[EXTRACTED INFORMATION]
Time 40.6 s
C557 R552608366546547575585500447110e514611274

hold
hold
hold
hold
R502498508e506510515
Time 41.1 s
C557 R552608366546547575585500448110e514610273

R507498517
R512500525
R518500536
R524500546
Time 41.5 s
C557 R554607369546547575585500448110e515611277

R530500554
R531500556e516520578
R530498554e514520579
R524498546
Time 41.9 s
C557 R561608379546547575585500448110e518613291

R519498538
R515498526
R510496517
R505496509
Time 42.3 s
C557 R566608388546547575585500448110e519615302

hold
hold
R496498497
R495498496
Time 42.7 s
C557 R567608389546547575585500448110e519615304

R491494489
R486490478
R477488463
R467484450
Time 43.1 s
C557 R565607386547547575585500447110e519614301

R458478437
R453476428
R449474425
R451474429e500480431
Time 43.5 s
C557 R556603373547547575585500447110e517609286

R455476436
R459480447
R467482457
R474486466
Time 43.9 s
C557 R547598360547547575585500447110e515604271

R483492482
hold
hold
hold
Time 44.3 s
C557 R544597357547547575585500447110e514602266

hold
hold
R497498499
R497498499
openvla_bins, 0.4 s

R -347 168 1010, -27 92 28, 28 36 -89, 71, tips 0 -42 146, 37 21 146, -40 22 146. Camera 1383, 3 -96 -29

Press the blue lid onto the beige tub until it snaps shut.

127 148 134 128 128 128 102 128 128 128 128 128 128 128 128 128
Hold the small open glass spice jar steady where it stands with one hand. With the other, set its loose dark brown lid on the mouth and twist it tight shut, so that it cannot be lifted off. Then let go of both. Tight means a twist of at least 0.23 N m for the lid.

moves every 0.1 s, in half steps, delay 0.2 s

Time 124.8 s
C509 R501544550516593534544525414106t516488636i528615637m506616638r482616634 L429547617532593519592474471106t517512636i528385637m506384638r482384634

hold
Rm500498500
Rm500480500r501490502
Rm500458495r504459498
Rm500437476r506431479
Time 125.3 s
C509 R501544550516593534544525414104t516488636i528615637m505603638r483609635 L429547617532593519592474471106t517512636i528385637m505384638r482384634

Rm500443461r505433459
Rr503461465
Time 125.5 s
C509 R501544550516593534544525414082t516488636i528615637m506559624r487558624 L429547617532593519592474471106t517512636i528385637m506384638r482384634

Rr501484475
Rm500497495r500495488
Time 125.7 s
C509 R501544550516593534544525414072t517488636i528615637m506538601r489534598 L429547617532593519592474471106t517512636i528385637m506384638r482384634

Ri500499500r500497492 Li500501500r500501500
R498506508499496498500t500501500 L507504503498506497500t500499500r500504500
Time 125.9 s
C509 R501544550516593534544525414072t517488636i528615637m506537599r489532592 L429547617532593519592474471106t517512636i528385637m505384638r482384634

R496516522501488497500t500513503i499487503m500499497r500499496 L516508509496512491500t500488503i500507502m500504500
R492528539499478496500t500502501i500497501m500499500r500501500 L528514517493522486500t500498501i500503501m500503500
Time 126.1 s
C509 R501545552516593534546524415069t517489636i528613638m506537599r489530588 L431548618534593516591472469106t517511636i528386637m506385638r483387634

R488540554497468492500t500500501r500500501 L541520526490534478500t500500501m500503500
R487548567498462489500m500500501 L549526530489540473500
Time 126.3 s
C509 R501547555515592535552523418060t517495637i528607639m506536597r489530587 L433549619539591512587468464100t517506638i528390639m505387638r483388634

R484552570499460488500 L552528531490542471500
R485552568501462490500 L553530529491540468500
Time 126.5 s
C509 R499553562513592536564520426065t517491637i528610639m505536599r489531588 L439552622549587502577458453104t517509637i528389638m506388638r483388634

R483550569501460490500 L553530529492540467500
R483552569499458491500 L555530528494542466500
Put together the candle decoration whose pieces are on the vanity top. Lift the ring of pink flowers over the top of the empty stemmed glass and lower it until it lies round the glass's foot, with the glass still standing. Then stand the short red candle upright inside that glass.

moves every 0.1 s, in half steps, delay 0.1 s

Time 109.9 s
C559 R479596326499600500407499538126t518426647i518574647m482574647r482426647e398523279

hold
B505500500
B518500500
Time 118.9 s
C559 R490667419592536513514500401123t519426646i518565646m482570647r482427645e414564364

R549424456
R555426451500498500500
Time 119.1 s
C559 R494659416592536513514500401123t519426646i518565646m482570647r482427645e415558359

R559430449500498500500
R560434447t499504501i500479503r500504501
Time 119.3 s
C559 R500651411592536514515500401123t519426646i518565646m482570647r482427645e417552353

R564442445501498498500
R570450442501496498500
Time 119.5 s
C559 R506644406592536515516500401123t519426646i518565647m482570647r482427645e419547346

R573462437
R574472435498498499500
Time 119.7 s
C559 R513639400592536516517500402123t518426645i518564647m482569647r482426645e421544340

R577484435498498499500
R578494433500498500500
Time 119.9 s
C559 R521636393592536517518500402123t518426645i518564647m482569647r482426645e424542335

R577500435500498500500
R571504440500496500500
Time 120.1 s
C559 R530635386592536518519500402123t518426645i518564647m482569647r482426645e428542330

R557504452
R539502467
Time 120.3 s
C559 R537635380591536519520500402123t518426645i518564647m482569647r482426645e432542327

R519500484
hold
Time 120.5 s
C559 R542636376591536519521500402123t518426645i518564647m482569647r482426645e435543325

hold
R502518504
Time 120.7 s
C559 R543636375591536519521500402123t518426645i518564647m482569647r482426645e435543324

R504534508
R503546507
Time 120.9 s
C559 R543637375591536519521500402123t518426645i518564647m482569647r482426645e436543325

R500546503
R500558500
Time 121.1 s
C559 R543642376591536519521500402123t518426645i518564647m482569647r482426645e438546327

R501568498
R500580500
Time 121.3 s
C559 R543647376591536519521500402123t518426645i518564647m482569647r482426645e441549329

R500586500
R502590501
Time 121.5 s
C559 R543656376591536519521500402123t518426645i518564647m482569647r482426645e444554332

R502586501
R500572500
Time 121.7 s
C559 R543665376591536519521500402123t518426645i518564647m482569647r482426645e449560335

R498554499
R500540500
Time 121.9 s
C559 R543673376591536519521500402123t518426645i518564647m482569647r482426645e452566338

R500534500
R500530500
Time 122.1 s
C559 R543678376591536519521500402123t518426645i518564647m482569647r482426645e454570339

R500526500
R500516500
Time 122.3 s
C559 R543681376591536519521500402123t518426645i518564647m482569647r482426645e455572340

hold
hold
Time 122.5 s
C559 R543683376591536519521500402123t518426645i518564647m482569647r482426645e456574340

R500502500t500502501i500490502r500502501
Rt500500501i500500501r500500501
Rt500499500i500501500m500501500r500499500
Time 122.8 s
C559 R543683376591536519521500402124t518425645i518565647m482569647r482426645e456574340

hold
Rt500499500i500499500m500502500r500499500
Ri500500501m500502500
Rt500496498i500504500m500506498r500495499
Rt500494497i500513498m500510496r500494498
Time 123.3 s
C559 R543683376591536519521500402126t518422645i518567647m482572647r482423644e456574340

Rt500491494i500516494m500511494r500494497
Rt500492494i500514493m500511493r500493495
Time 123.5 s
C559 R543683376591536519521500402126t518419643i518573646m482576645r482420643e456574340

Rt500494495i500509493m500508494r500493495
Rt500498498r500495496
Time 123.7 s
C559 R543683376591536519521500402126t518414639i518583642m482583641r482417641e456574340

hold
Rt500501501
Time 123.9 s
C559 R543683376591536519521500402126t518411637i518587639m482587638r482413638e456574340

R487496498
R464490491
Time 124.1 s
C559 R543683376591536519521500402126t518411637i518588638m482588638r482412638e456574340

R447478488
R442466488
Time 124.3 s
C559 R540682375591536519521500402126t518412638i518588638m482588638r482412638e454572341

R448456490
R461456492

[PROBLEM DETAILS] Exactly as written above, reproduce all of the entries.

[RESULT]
Time 40.6 s
C557 R552608366546547575585500447110e514611274

hold
hold
hold
hold
R502498508e506510515
Time 41.1 s
C557 R552608366546547575585500448110e514610273

R507498517
R512500525
R518500536
R524500546
Time 41.5 s
C557 R554607369546547575585500448110e515611277

R530500554
R531500556e516520578
R530498554e514520579
R524498546
Time 41.9 s
C557 R561608379546547575585500448110e518613291

R519498538
R515498526
R510496517
R505496509
Time 42.3 s
C557 R566608388546547575585500448110e519615302

hold
hold
R496498497
R495498496
Time 42.7 s
C557 R567608389546547575585500448110e519615304

R491494489
R486490478
R477488463
R467484450
Time 43.1 s
C557 R565607386547547575585500447110e519614301

R458478437
R453476428
R449474425
R451474429e500480431
Time 43.5 s
C557 R556603373547547575585500447110e517609286

R455476436
R459480447
R467482457
R474486466
Time 43.9 s
C557 R547598360547547575585500447110e515604271

R483492482
hold
hold
hold
Time 44.3 s
C557 R544597357547547575585500447110e514602266

hold
hold
R497498499
R497498499
openvla_bins, 0.4 s

R -347 168 1010, -27 92 28, 28 36 -89, 71, tips 0 -42 146, 37 21 146, -40 22 146. Camera 1383, 3 -96 -29

Press the blue lid onto the beige tub until it snaps shut.

127 148 134 128 128 128 102 128 128 128 128 128 128 128 128 128
Hold the small open glass spice jar steady where it stands with one hand. With the other, set its loose dark brown lid on the mouth and twist it tight shut, so that it cannot be lifted off. Then let go of both. Tight means a twist of at least 0.23 N m for the lid.

moves every 0.1 s, in half steps, delay 0.2 s

Time 124.8 s
C509 R501544550516593534544525414106t516488636i528615637m506616638r482616634 L429547617532593519592474471106t517512636i528385637m506384638r482384634

hold
Rm500498500
Rm500480500r501490502
Rm500458495r504459498
Rm500437476r506431479
Time 125.3 s
C509 R501544550516593534544525414104t516488636i528615637m505603638r483609635 L429547617532593519592474471106t517512636i528385637m505384638r482384634

Rm500443461r505433459
Rr503461465
Time 125.5 s
C509 R501544550516593534544525414082t516488636i528615637m506559624r487558624 L429547617532593519592474471106t517512636i528385637m506384638r482384634

Rr501484475
Rm500497495r500495488
Time 125.7 s
C509 R501544550516593534544525414072t517488636i528615637m506538601r489534598 L429547617532593519592474471106t517512636i528385637m506384638r482384634

Ri500499500r500497492 Li500501500r500501500
R498506508499496498500t500501500 L507504503498506497500t500499500r500504500
Time 125.9 s
C509 R501544550516593534544525414072t517488636i528615637m506537599r489532592 L429547617532593519592474471106t517512636i528385637m505384638r482384634

R496516522501488497500t500513503i499487503m500499497r500499496 L516508509496512491500t500488503i500507502m500504500
R492528539499478496500t500502501i500497501m500499500r500501500 L528514517493522486500t500498501i500503501m500503500
Time 126.1 s
C509 R501545552516593534546524415069t517489636i528613638m506537599r489530588 L431548618534593516591472469106t517511636i528386637m506385638r483387634

R488540554497468492500t500500501r500500501 L541520526490534478500t500500501m500503500
R487548567498462489500m500500501 L549526530489540473500
Time 126.3 s
C509 R501547555515592535552523418060t517495637i528607639m506536597r489530587 L433549619539591512587468464100t517506638i528390639m505387638r483388634

R484552570499460488500 L552528531490542471500
R485552568501462490500 L553530529491540468500
Time 126.5 s
C509 R499553562513592536564520426065t517491637i528610639m505536599r489531588 L439552622549587502577458453104t517509637i528389638m506388638r483388634

R483550569501460490500 L553530529492540467500
R483552569499458491500 L555530528494542466500
Put together the candle decoration whose pieces are on the vanity top. Lift the ring of pink flowers over the top of the empty stemmed glass and lower it until it lies round the glass's foot, with the glass still standing. Then stand the short red candle upright inside that glass.

moves every 0.1 s, in half steps, delay 0.1 s

Time 109.9 s
C559 R479596326499600500407499538126t518426647i518574647m482574647r482426647e398523279

hold
B505500500
B518500500
Time 118.9 s
C559 R490667419592536513514500401123t519426646i518565646m482570647r482427645e414564364

R549424456
R555426451500498500500
Time 119.1 s
C559 R494659416592536513514500401123t519426646i518565646m482570647r482427645e415558359

R559430449500498500500
R560434447t499504501i500479503r500504501
Time 119.3 s
C559 R500651411592536514515500401123t519426646i518565646m482570647r482427645e417552353

R564442445501498498500
R570450442501496498500
Time 119.5 s
C559 R506644406592536515516500401123t519426646i518565647m482570647r482427645e419547346

R573462437
R574472435498498499500
Time 119.7 s
C559 R513639400592536516517500402123t518426645i518564647m482569647r482426645e421544340

R577484435498498499500
R578494433500498500500
Time 119.9 s
C559 R521636393592536517518500402123t518426645i518564647m482569647r482426645e424542335

R577500435500498500500
R571504440500496500500
Time 120.1 s
C559 R530635386592536518519500402123t518426645i518564647m482569647r482426645e428542330

R557504452
R539502467
Time 120.3 s
C559 R537635380591536519520500402123t518426645i518564647m482569647r482426645e432542327

R519500484
hold
Time 120.5 s
C559 R542636376591536519521500402123t518426645i518564647m482569647r482426645e435543325

hold
R502518504
Time 120.7 s
C559 R543636375591536519521500402123t518426645i518564647m482569647r482426645e435543324

R504534508
R503546507
Time 120.9 s
C559 R543637375591536519521500402123t518426645i518564647m482569647r482426645e436543325

R500546503
R500558500
Time 121.1 s
C559 R543642376591536519521500402123t518426645i518564647m482569647r482426645e438546327

R501568498
R500580500
Time 121.3 s
C559 R543647376591536519521500402123t518426645i518564647m482569647r482426645e441549329

R500586500
R502590501
Time 121.5 s
C559 R543656376591536519521500402123t518426645i518564647m482569647r482426645e444554332

R502586501
R500572500
Time 121.7 s
C559 R543665376591536519521500402123t518426645i518564647m482569647r482426645e449560335

R498554499
R500540500
Time 121.9 s
C559 R543673376591536519521500402123t518426645i518564647m482569647r482426645e452566338

R500534500
R500530500
Time 122.1 s
C559 R543678376591536519521500402123t518426645i518564647m482569647r482426645e454570339

R500526500
R500516500
Time 122.3 s
C559 R543681376591536519521500402123t518426645i518564647m482569647r482426645e455572340

hold
hold
Time 122.5 s
C559 R543683376591536519521500402123t518426645i518564647m482569647r482426645e456574340

R500502500t500502501i500490502r500502501
Rt500500501i500500501r500500501
Rt500499500i500501500m500501500r500499500
Time 122.8 s
C559 R543683376591536519521500402124t518425645i518565647m482569647r482426645e456574340

hold
Rt500499500i500499500m500502500r500499500
Ri500500501m500502500
Rt500496498i500504500m500506498r500495499
Rt500494497i500513498m500510496r500494498
Time 123.3 s
C559 R543683376591536519521500402126t518422645i518567647m482572647r482423644e456574340

Rt500491494i500516494m500511494r500494497
Rt500492494i500514493m500511493r500493495
Time 123.5 s
C559 R543683376591536519521500402126t518419643i518573646m482576645r482420643e456574340

Rt500494495i500509493m500508494r500493495
Rt500498498r500495496
Time 123.7 s
C559 R543683376591536519521500402126t518414639i518583642m482583641r482417641e456574340

hold
Rt500501501
Time 123.9 s
C559 R543683376591536519521500402126t518411637i518587639m482587638r482413638e456574340

R487496498
R464490491
Time 124.1 s
C559 R543683376591536519521500402126t518411637i518588638m482588638r482412638e456574340

R447478488
R442466488
Time 124.3 s
C559 R540682375591536519521500402126t518412638i518588638m482588638r482412638e454572341

R448456490
R461456492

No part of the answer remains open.